Antonio Attienese ed Ennio Lettieri, militari che hanno denunciato l'uranio killer
In merito a tre specifici casi emersi nel corso dell'attività investigativa, la Commissione ha trasmesso gli atti acquisiti nelle rispettive audizioni presso le procure della Repubblica competenti. Si tratta del soldato Antonio Attianese, vittima di una grave patologia insorta a seguito della sua permanenza in Afghanistan e morto nel giugno dello scorso anno, che aveva denunciato l'atteggiamento ostruzionistico e le minacce di alcuni superiori. Vi è poi il caso sollevato dal tenente colonnello medico Ennio Lettieri, che ha dichiarato di essere stato direttamente testimone, nel corso della sua ultima missione in Kossovo, in qualità di direttore dell'infermeria del Comando Kfor, della presenza di una fornitura idrica altamente cancerogena di cui era destinatario il contingente italiano. Per finire, la Commissione ha trasmesso alla procura di Roma gli atti relativi all'audizione del generale Carmelo Covato, della Direzione per il coordinamento centrale del servizio di vigilanza, prevenzione e protezione dello Stato Maggiore dell'Esercito, che aveva detto che "i militari italiani impiegati nei Balcani erano al corrente della presenza di Uranio impoverito nei munizionamenti utilizzati ed erano conseguentemente attrezzati".

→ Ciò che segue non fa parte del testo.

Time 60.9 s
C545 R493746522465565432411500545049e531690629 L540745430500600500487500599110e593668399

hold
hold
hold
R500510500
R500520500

La Commissione d'Inchiesta: "Rischi anche per polizia e vigili del fuoco"
L'inchiesta condotta dalla commissione parlamentare ha messo in luce i "molteplici e temibili rischi a cui sono esposti lavoratori e cittadini nelle attività svolte dalle forze armate, ma anche dalla polizia di Stato e dai vigili del fuoco". Oltre all'uranio però c'è anche l'amianto, presente in navi, aerei, elicotteri. Tanto che la Commissione ha accertato che "solo nell'ambito della Marina Militare 1.101 persone sono decedute o si sono ammalate per patologie asbesto-correlate". Criticità sono venute a galla nei poligoni e desta poi "allarme" la situazione missioni all'estero, con "l'esposizione a inquinanti ambientali in più casi nemmeno monitorati". Al cospetto di questi rischi, i parlamentari hanno rilevato la difficoltà per le vittime di ottenere giustizia. Questo per gli "ispettori domestici": nei luoghi di lavoro delle forze armate, infatti, la vigilanza sulla applicazione della normativa in materia di salute e sicurezza è svolta esclusivamente dai servizi sanitari e tecnici istituiti presso le stesse amministrazioni della Difesa. La proposta di legge Scanu, firmata da quasi tutti i membri della Commissione, punta ad affidare la vigilanza sui luoghi di lavoro dell'Amministrazione della Difesa al personale del ministero del lavoro. E' inoltre urgente anche "il superamento dell'Osservatorio epidemiologico della Difesa e l'affidamento delle indispensabili ricerche epidemiologiche nel mondo militare a un ente terzo e qualificato per coerenza scientifica come l'Istituto Superiore di Sanita'".